RIO – O Ministério da Saúde adiquiriu no final do ano passado 15 milhões de sachês de gel lubrificante. O produto é indicado para ser usado nas relações anais por grupos mais vulneráveis à infecções de HIV, como homossexuais, travestis e profissionais do sexo. O lote foi comprado por R$ 1,160 milhão, segundo revela matéria de Evandro Éboli publicada na edição desta quarta-feira do jornal O Globo.
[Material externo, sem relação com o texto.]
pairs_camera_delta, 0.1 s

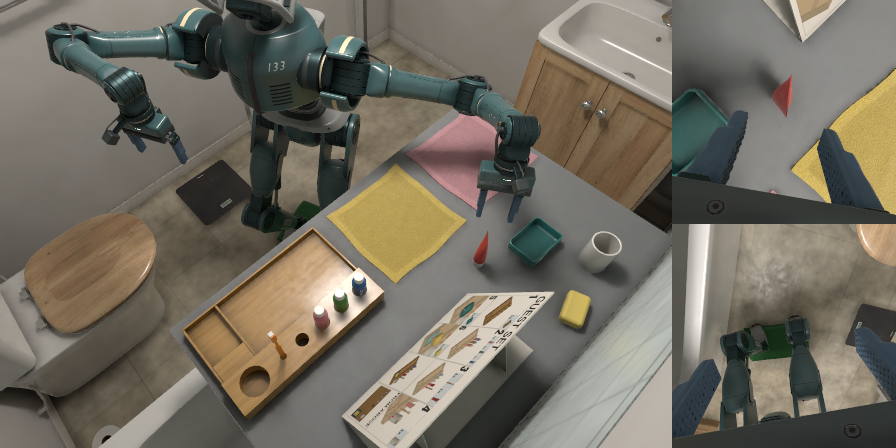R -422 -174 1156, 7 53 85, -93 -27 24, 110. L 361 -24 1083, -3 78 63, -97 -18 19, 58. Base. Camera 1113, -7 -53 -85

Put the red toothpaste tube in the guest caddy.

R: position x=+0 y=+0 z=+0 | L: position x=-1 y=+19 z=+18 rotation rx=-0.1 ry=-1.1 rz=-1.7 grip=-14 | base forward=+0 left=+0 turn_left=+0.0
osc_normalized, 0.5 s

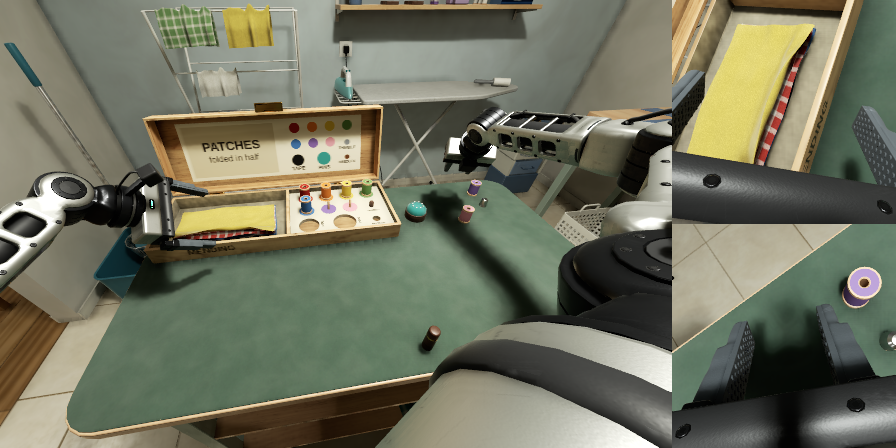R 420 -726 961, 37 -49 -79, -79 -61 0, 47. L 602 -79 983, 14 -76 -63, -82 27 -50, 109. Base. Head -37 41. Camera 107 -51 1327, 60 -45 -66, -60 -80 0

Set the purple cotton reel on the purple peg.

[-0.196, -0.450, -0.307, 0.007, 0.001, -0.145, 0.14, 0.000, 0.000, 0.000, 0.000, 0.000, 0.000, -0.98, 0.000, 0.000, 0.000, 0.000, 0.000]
O gel começou a ser comprado pelo Programa Nacional de Aids em caráter experimental em 2001. No final do ano, passado o ministério decidiu ampliar a distribuição do produto, que torna mais seguro o uso da camisinha na relação anal e evita o rompimento do preservativo. Caso a camisinha fure, o gel ajuda a evitar contaminação.

O gel é distribuído nos postos de saúde também para mulheres que estão na menopausa, geralmente com idade superior a 45 anos. Nessa fase, elas perdem a lubrificação natural da vagina. O sachê é distribuído junto com preservativos masculinos e femininos. Segundo Brito, a demanda nacional é de 30 milhões de unidades, o dobro do lote que está sendo comprado neste momento.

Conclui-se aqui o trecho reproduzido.